Stars, the magic cords have personalities.
I push my way to my knees and blink, the ceiling’s wooden beams coming into focus. A dim little candle that somehow made it into the Gloom without its brethren han
gs from the center of one rafter. The tiger of Tye’s magic roars at the little flame, as if spotting prey that the predator in it can’t let pass.
The inferno of power inside me grows, the four cords pulsating with it. Swelling against my grip. Stalking their prey. The magic bunches like living muscle and . . . I feel the power bolting the moment before it happens, my heart freezing with paralyzing, helpless dread.
One heartbeat I’m holding the four cords of magic together, and the next they are holding me.
A wordless scream escapes my throat, my body flying back from the force of an explosion. And another. Another. Like Coal’s stallion, Czar, who once bolted with me to Mystwood, the strands of the males’ magic drag me along with their raging fury.
Flame rises up and up and up, the cracking of wood and stone deafening. I try to let go of the magic, to make it stop, but I can no more halt it than I could stop Czar. The cords wrap themselves tighter around me, pulsing and lashing. Each whip-like strike of power sends a new boom of destruction through the crumbling cellar. The whole top half of the house explodes in a rain of deadly debris. Blue. Red. White. Black.
Shade lunges for me, grabbing my body and rolling to River, who is already throwing up a shield.
“Leralynn!” River’s hands are on my cheeks, his beautiful gray eyes filling all of my world.
I struggle to turn, to see what’s happening. What I’ve done.

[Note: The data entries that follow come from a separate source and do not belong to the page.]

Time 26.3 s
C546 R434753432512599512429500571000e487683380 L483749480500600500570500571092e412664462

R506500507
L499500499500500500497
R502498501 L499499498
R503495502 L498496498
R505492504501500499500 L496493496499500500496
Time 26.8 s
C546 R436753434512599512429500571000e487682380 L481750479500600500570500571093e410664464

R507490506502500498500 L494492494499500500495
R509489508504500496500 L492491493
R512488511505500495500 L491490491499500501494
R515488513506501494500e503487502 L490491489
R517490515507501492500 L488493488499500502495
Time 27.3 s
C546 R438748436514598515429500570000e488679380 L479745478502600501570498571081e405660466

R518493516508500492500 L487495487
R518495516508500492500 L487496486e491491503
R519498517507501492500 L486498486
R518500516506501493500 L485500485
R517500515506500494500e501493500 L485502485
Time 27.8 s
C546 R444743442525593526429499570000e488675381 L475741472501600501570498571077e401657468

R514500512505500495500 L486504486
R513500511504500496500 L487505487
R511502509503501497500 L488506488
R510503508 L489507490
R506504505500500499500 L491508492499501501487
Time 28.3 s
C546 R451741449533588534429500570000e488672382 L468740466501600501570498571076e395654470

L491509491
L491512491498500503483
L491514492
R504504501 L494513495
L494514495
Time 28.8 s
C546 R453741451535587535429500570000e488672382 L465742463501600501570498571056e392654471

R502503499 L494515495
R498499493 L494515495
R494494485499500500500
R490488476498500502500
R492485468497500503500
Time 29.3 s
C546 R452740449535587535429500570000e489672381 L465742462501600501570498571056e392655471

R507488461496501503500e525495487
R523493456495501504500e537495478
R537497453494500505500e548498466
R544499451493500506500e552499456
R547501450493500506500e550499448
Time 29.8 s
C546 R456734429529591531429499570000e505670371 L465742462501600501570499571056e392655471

The stone wall the prisoners were once bolted to no longer exists. Coal, chains still dangling from his limbs, now swings them as weapons to bring down the qoru beside him, blue eyes blazing. Jawrar is nowhere to be seen, having left his qoru and night guardsmen to die for him.
Kora calls an order and the females in her quint pull together, some crawling to make their hands touch. A shimmering green shield springs to life around them, barely in time to stop a blast of splitting stones from crushing them into pulp.